If you can do these in 60 minutes, you've absorbed the lecture. If not, re-watch the relevant section.

Part 3-Push, document, retro (45 min)¶

Push everything to repo. README has architecture diagram, sample text, modification results.
Update LEARNING_LOG.md with: "Three things I learned that the paper didn't say."
Read M03-W03.md to prep for nanoGPT week.

Output of Session C¶

Three modification experiments logged to W&B.
Self-test code in a fresh file.
Repo updated.

End-of-week artifact¶

Working transformer LM on Tiny Shakespeare
Three modification experiments compared in W&B
Self-test passing (implement attention from scratch in 60 min)
Sample text committed to README
Architecture diagram in README

End-of-week self-assessment¶

I can implement self-attention from a blank file in 30 minutes.
I can explain why we scale by √dₖ.
I can explain why causal masking enables parallel training.
I can read any transformer paper and follow the architecture sections.
I feel like the transformer is now a glass box.

Common failure modes for this week¶

Splitting Saturday across days. The 5-hour block is the point.

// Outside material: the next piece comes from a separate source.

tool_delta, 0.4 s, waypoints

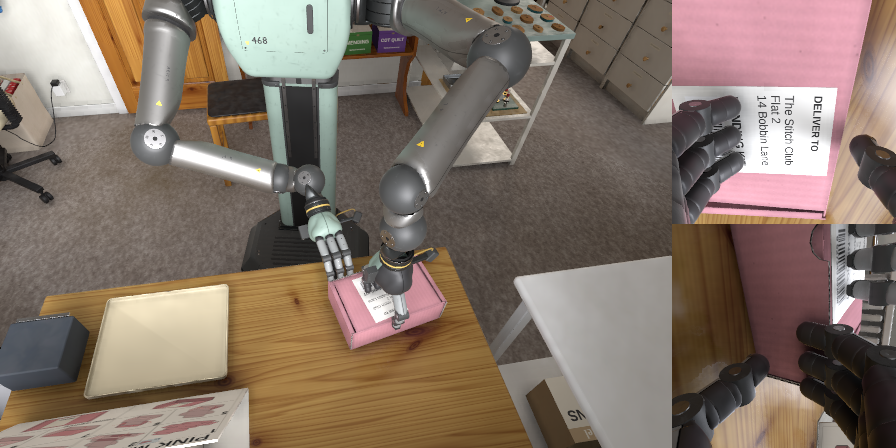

Connection between concepts requires uninterrupted attention.
Pasting Karpathy's code. Type it all. The fingertips are part of how this learns.
Skipping the self-test. It's the proof. Without it, you don't know what you know.

What's next (preview of M03-W03)¶

nanoGPT-production-style transformer reference implementation. You'll reproduce it on TinyStories or OpenWebText. Plus Karpathy's tokenizer lecture demystifies why LLMs fail at character counting.